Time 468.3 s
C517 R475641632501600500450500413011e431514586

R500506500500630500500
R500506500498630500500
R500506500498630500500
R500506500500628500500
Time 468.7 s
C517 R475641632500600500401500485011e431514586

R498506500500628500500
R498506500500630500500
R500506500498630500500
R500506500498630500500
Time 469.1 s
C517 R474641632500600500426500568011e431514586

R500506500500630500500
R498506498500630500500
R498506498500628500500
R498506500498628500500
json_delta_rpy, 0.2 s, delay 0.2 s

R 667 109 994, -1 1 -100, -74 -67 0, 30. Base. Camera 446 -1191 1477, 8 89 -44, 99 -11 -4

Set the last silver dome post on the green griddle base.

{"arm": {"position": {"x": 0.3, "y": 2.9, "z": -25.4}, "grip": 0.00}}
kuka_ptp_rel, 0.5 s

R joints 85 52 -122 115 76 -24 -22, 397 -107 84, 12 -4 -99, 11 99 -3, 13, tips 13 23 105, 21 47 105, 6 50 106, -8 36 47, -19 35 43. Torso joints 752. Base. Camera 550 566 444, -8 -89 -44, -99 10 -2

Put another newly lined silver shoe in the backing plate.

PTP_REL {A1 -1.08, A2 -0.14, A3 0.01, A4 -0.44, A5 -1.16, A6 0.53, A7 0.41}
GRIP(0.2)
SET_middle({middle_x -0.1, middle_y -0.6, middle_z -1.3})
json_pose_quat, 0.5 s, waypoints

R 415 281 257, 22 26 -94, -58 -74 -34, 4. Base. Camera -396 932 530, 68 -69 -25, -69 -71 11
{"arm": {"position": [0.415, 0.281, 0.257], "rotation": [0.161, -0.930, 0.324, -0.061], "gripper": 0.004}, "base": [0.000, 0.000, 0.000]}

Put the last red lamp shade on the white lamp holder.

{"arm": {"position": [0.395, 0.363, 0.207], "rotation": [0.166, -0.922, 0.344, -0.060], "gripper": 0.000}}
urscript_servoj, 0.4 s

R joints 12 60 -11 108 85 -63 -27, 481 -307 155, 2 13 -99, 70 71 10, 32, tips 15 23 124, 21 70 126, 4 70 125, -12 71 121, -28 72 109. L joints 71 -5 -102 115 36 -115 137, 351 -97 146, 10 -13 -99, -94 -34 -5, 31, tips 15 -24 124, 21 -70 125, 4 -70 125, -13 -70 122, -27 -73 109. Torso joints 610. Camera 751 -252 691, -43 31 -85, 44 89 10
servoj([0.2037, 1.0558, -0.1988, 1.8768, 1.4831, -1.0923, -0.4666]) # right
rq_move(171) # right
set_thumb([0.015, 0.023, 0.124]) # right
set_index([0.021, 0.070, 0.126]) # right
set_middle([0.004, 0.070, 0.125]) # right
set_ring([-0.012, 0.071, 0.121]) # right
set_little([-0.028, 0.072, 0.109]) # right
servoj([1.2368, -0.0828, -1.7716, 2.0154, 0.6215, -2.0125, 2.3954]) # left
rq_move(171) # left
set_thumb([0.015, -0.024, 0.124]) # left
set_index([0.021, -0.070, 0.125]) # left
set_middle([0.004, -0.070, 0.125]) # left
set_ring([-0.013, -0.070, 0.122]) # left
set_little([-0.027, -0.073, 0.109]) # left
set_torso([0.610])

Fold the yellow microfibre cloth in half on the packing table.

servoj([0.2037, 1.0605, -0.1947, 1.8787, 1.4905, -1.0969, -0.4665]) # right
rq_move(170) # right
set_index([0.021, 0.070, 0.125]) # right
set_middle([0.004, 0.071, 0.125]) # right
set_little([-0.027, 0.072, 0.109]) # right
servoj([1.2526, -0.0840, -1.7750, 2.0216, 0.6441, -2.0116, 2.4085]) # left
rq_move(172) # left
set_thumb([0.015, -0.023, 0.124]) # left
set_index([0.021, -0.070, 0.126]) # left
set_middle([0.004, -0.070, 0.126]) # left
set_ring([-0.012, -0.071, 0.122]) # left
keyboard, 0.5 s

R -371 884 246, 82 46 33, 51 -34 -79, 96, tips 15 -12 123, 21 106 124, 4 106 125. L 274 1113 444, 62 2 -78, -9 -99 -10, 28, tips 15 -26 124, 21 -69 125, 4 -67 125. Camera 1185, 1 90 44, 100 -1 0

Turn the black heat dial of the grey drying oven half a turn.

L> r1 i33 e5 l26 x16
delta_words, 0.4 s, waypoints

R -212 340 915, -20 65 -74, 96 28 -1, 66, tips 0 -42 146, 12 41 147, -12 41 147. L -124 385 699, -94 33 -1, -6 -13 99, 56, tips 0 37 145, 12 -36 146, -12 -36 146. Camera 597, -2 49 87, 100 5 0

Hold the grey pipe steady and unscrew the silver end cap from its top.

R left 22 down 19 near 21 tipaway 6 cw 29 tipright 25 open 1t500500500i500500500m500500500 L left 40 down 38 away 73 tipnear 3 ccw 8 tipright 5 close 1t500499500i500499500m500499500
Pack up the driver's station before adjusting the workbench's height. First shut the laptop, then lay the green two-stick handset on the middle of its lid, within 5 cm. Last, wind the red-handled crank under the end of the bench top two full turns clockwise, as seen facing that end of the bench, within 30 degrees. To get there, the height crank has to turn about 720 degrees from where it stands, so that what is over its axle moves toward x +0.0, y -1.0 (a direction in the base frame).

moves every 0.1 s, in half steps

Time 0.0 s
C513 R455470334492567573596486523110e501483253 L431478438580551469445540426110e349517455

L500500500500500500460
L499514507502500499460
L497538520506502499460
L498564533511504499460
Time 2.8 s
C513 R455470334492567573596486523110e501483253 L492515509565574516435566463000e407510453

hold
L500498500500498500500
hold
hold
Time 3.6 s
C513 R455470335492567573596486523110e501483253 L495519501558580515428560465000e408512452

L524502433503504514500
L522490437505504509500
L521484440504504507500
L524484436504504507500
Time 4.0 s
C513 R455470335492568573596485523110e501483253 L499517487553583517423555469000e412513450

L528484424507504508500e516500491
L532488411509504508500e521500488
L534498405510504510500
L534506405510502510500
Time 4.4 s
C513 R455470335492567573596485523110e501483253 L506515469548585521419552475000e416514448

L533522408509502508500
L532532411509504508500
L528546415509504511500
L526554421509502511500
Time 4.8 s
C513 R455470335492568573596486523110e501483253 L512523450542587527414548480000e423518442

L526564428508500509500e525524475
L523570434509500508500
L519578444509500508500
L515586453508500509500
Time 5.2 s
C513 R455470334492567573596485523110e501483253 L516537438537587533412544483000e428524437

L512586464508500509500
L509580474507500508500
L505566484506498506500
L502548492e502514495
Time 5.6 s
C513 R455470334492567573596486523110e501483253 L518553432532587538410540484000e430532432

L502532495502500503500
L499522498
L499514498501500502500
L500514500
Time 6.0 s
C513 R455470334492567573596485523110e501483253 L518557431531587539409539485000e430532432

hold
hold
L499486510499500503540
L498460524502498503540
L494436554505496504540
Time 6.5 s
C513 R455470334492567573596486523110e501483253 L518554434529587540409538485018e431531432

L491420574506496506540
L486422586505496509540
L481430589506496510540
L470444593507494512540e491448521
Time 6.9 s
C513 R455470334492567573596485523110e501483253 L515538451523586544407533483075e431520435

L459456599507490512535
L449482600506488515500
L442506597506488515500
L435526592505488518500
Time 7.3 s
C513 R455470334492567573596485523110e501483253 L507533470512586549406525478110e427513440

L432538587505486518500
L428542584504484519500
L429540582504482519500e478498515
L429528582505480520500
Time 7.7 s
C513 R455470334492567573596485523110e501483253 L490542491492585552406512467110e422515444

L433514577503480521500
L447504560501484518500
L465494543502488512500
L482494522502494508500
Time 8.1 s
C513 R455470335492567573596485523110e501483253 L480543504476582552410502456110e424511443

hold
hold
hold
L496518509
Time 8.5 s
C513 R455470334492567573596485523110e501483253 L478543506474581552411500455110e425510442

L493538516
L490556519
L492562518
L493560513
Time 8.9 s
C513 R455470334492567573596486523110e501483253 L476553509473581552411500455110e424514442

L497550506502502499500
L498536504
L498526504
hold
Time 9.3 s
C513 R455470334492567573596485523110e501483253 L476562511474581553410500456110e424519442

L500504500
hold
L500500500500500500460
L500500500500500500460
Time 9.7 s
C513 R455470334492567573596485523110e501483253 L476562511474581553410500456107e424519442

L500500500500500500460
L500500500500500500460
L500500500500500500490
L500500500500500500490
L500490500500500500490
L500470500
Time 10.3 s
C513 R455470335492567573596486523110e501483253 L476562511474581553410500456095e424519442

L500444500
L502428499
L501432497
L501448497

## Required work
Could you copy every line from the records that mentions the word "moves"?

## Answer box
Pack up the driver's station before adjusting the workbench's height. First shut the laptop, then lay the green two-stick handset on the middle of its lid, within 5 cm. Last, wind the red-handled crank under the end of the bench top two full turns clockwise, as seen facing that end of the bench, within 30 degrees. To get there, the height crank has to turn about 720 degrees from where it stands, so that what is over its axle moves toward x +0.0, y -1.0 (a direction in the base frame).
moves every 0.1 s, in half steps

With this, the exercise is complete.